Note $M$ accepts $f(w)$ whenever $w \in A$ by definition of $f$. Then $N$ runs in polynomial time since the computation of $f$ and $M$ are both polynomial and composition of polynomials is polynomial. $$\tag*{$\Box$}$$

A language $B$ is $\mathbf{NP}$-complete if it satisfies two conditions:

$B \in \mathbf{NP}$, and
$A \leq_P B$ for all $A \in \mathbf{NP}$.

This leads us to the following results.

Theorem. If $B$ is $\mathbf{NP}$-complete and $B \in \mathbf P$, then $\mathbf P = \mathbf{NP}$.

Theorem. If $B$ is $\mathbf{NP}$-complete and $B \leq_P C$ for $C \in \mathbf{NP}$, then $C$ is $\mathbf{NP}$-complete.

Proof. We already know $C$ is in $\mathbf{NP}$. Since $B$ is NP-complete, every language in $\mathbf{NP}$ is polynomial time reducible to $B$. Note that polynomial time reductions compose. Then since $B \leq_P C$, this implies that every language in $\mathbf{NP}$ is polynomial time reducible to $C$. $$\tag*{$\Box$}$$

The implications of the above two results are quite significant. Basically, if we want to show that $\mathbf P = \mathbf{NP}$, then all we need to do is show that just one problem that is $\mathbf{NP}$-complete reduces to problem in $\mathbf P$, or equivalently, has a polynomial time algorithm. This leads to the natural question of just how many $\mathbf{NP}$-complete problems there are.

The most difficult part in this process is finding the "first" $\mathbf{NP}$-complete problem. After all, it's quite daunting to show that every problem in $\mathbf{NP}$ can somehow reduce to this first problem. But once we're able to get this one problem, then we can just show that other problems are $\mathbf{NP}$-complete by reducing from this first one. And as we get more examples of $\mathbf{NP}$-complete problems, we can reduce from any of the problems we already know are $\mathbf{NP}$-complete.

So how many are there now, in 2017? In 1971, Stephen Cook showed what was essentially the first $\mathbf{NP}$-complete problem. In 1972, Richard Karp published a paper that gave a list of 21 problems and showed that they were $\mathbf{NP}$-complete by showing the polynomial time reductions. In 1979, Garey and Johnson published a book which contained approximately 300 problems that were shown to be $\mathbf{NP}$-complete. Today, we don't really have an accurate count anymore, but the number of problems ranges in the thousands and tens of thousands.

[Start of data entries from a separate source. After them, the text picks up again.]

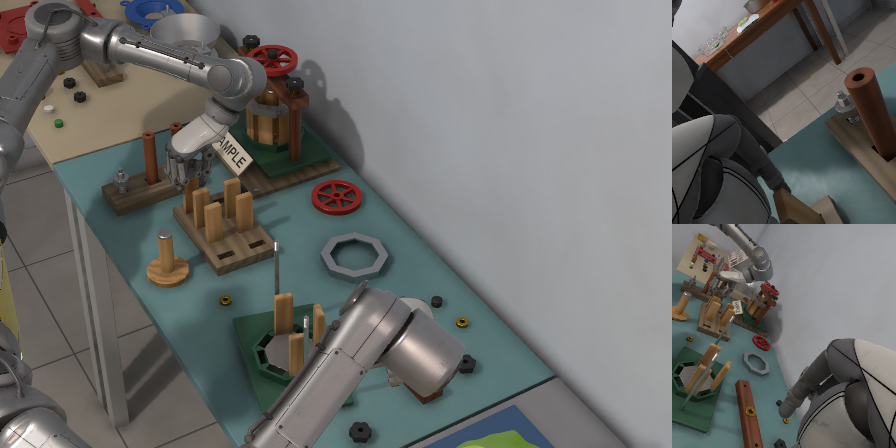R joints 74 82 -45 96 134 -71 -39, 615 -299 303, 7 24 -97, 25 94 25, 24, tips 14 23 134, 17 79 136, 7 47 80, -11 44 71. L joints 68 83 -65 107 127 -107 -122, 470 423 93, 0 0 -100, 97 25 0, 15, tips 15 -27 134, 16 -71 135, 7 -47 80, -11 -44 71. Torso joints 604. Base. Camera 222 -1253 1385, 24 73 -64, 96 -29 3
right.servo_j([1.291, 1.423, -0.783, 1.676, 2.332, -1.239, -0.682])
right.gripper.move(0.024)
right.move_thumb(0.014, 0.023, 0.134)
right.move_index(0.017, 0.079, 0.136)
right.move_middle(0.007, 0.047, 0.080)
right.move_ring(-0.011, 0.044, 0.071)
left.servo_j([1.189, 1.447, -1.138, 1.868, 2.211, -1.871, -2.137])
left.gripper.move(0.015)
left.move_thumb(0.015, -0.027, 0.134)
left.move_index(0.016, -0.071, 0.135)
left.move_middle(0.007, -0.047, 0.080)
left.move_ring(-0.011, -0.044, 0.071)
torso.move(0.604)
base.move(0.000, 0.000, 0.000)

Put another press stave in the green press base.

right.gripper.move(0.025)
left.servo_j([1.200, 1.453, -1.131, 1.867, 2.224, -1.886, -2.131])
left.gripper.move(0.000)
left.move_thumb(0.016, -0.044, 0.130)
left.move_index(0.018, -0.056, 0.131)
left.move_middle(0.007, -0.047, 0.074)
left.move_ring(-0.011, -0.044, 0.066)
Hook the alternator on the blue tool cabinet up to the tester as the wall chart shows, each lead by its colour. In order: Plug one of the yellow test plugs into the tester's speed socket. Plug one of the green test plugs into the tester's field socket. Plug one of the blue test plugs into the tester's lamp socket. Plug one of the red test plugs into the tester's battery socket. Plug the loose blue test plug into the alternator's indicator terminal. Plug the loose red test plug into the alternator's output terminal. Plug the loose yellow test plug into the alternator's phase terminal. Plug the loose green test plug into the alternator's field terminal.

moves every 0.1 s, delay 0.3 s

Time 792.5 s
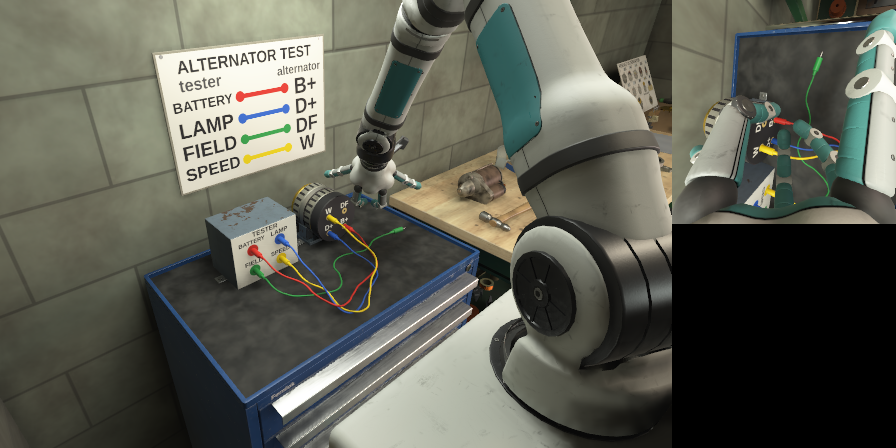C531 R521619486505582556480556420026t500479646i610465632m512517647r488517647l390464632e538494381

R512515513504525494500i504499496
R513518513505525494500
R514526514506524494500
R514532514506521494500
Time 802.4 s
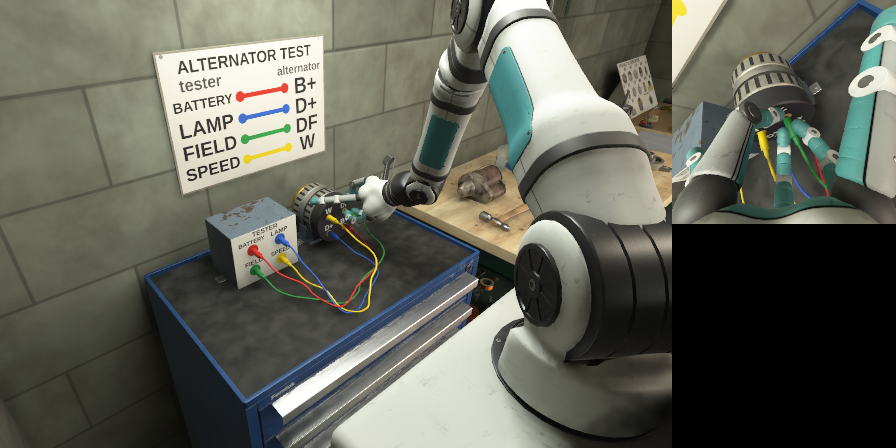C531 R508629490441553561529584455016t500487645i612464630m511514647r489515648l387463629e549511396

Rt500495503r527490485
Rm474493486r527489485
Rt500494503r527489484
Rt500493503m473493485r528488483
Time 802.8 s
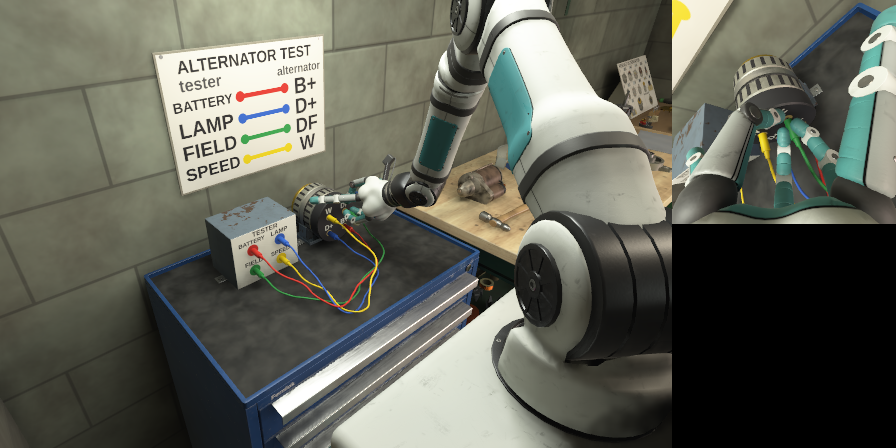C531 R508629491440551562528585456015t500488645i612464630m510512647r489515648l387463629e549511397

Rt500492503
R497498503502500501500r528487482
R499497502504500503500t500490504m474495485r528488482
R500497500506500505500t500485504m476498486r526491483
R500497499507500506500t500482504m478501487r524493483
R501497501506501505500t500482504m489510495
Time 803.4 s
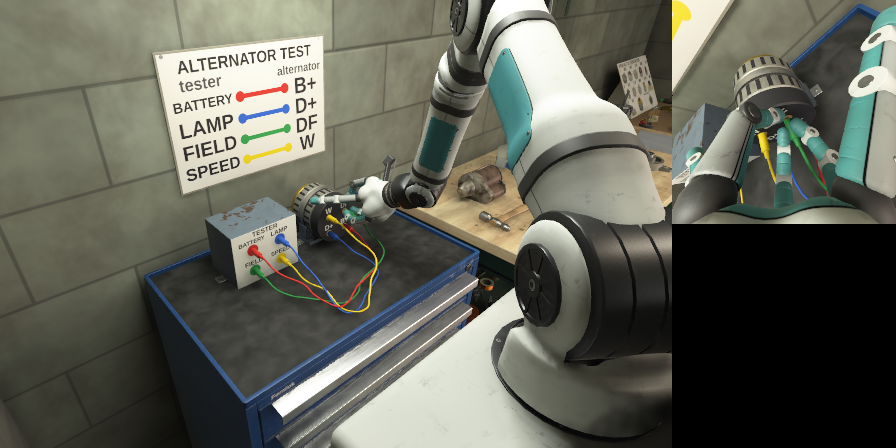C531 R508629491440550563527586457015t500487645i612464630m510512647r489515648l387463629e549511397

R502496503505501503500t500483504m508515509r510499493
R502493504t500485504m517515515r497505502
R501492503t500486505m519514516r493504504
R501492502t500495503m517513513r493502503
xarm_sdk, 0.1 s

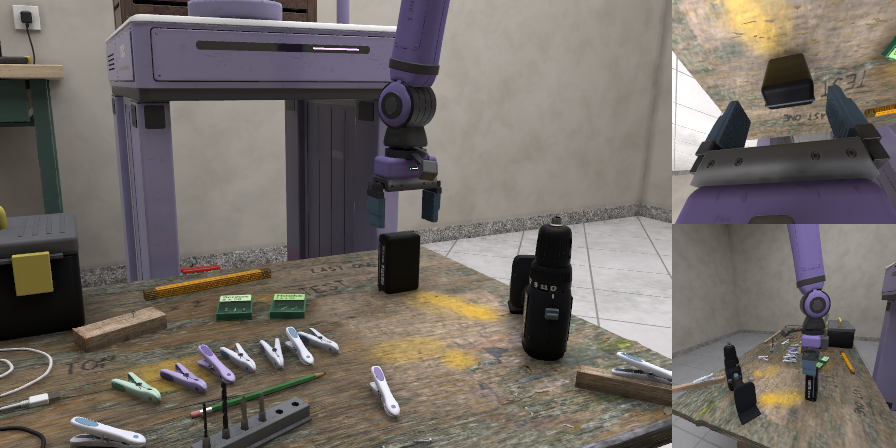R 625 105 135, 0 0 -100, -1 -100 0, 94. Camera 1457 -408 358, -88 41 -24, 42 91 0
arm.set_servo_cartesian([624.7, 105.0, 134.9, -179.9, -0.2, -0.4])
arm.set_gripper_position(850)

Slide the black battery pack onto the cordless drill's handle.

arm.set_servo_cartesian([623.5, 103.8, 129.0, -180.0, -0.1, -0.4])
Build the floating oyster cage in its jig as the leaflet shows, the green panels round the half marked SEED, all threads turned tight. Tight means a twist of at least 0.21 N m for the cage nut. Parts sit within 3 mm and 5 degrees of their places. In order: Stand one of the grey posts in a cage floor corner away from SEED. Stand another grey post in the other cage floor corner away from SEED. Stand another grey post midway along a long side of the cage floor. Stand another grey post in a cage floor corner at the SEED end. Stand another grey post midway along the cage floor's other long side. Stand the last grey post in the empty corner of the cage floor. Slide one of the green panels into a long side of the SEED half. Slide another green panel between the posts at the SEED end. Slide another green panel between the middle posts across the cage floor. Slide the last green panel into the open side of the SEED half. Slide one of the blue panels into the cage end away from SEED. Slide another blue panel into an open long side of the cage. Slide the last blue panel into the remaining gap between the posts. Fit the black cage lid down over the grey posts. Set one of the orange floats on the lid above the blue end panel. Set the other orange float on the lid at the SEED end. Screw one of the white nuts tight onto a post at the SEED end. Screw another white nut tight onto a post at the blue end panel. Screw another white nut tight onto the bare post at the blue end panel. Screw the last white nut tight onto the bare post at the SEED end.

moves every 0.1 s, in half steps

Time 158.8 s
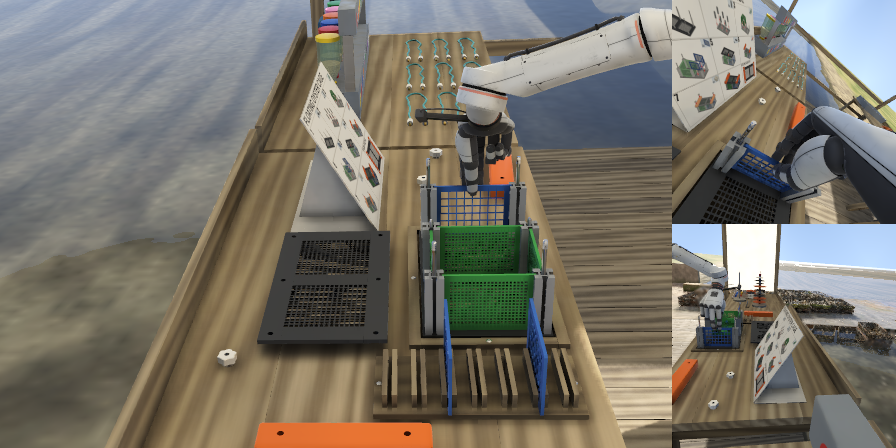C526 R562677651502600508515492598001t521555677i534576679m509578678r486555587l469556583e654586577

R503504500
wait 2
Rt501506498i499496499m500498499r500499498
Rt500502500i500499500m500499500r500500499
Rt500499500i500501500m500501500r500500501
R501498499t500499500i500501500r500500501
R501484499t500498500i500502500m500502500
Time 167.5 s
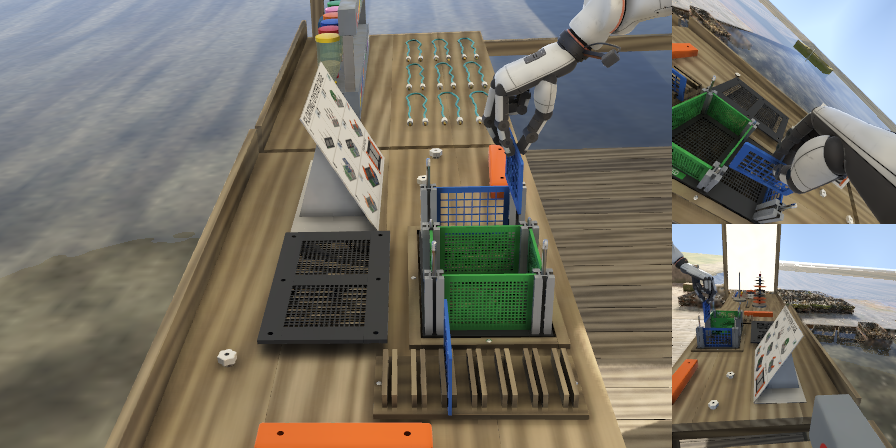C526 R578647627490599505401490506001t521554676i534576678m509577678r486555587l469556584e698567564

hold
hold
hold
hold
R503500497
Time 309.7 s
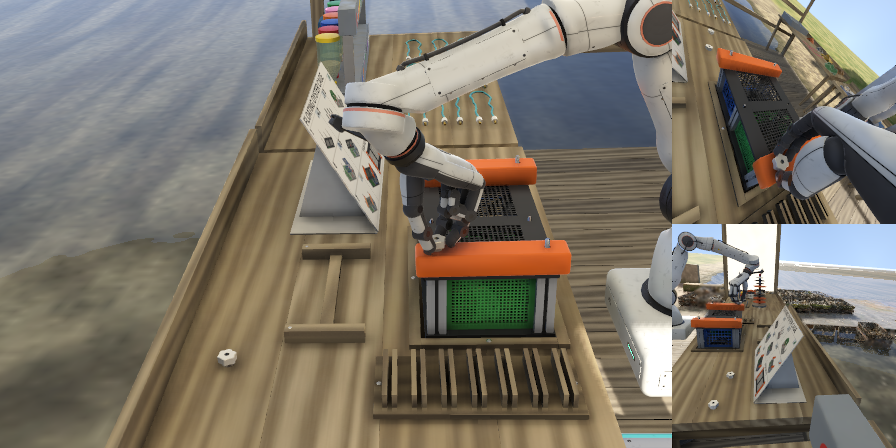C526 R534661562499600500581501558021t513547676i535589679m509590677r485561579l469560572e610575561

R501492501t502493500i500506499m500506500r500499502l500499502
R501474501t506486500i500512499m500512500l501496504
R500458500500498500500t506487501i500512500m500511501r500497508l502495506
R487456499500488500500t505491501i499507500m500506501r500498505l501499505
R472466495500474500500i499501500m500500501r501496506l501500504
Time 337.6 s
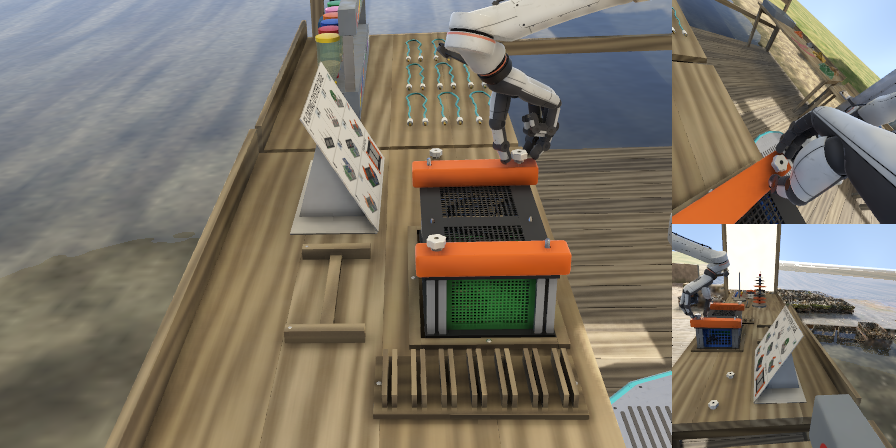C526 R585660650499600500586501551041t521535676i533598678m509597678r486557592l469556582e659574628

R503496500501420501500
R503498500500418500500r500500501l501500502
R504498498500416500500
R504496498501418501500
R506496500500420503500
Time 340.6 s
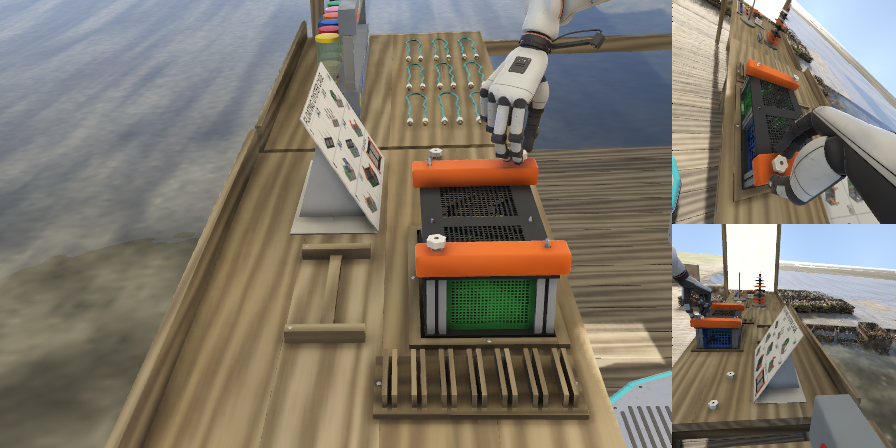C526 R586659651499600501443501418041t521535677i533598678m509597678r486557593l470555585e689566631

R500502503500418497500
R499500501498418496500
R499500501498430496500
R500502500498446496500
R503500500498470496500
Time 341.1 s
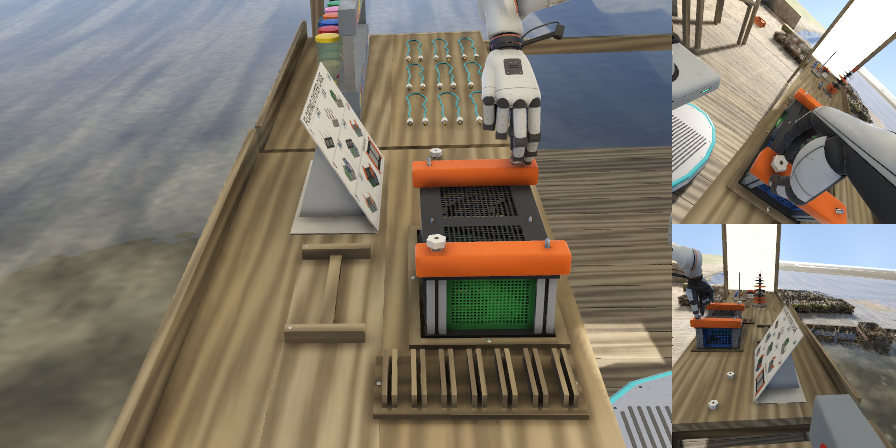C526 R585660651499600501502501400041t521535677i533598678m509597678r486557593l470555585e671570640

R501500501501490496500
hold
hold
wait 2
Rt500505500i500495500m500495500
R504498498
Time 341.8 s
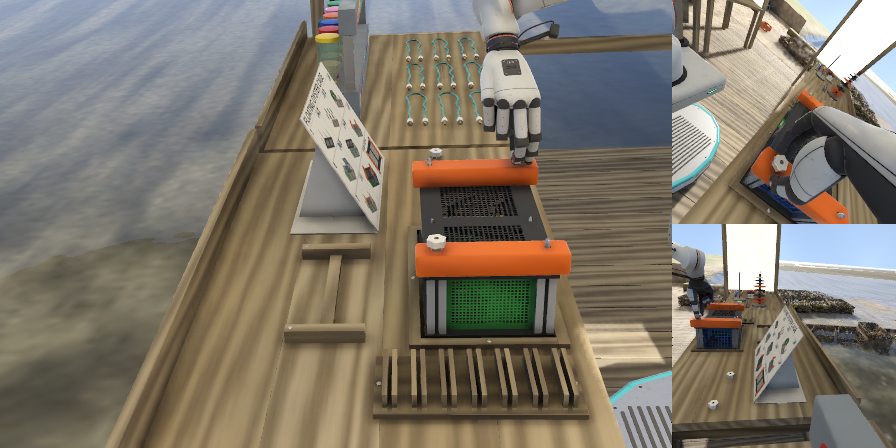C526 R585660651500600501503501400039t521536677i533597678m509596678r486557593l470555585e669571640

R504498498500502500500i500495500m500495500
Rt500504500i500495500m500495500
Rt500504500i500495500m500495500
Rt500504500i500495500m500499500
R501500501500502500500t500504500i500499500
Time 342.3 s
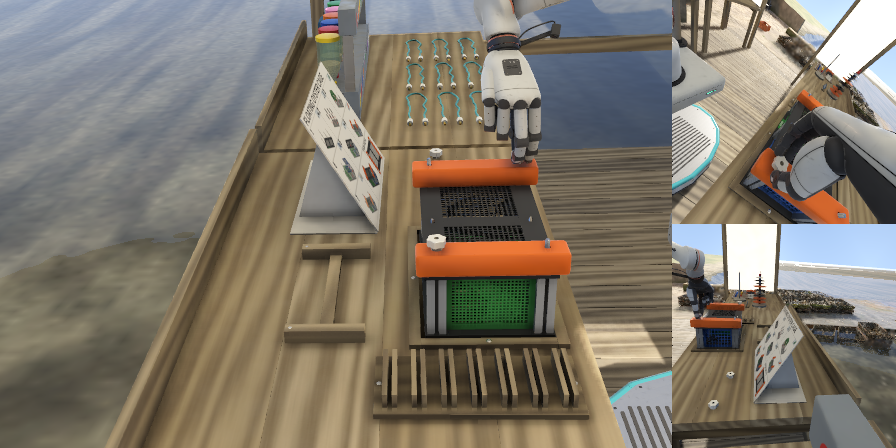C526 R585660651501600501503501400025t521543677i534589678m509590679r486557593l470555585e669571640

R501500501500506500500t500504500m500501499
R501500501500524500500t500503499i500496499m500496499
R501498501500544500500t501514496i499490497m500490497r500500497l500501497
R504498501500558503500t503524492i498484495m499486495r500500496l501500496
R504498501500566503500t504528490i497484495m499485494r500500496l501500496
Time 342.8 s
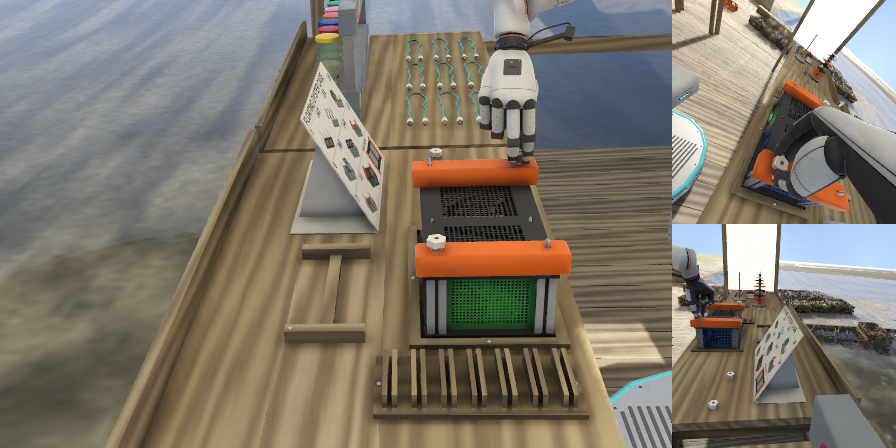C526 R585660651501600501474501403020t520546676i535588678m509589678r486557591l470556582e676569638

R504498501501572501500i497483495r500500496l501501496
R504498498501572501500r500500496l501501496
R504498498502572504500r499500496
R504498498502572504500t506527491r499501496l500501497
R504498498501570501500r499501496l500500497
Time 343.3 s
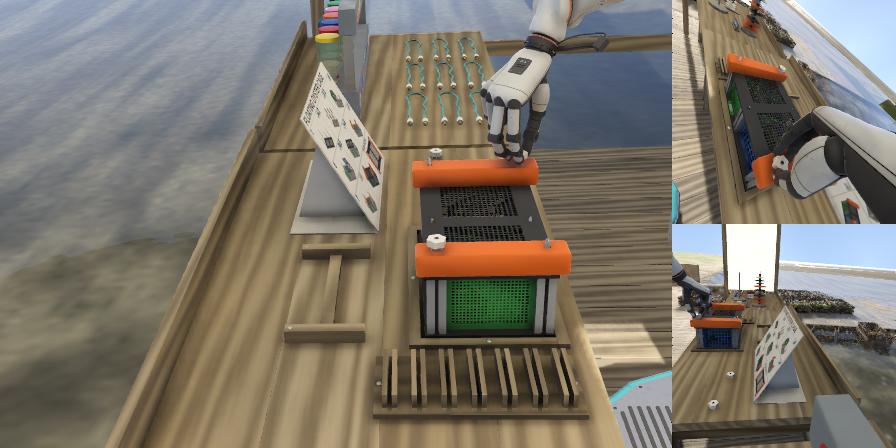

Showing any one of these problems has a polynomial time algorithm is enough to show that $\mathbf P = \mathbf{NP}$.

Satisfiability

The first problem which was shown to be $\mathbf{NP}$-complete is called the satisfiability problem, or $\mathrm{SAT}$. This was shown by Stephen Cook in 1971 and independently by Leonard Levin in 1973.

Recall that a boolean variable can take on a value of True or False. A boolean formula is an expression involving boolean variables and the boolean operations AND, OR, and NOT. A boolean formula is satisfiable if some assignment of 0s and 1s to to the variables makes the formula evaluate to True.

$\mathrm{SAT}$ asks, given a boolean formula, whether or not it is satisfiable.

Theorem. (Cook-Levin) $\mathrm{SAT}$ is $\mathbf{NP}$-complete.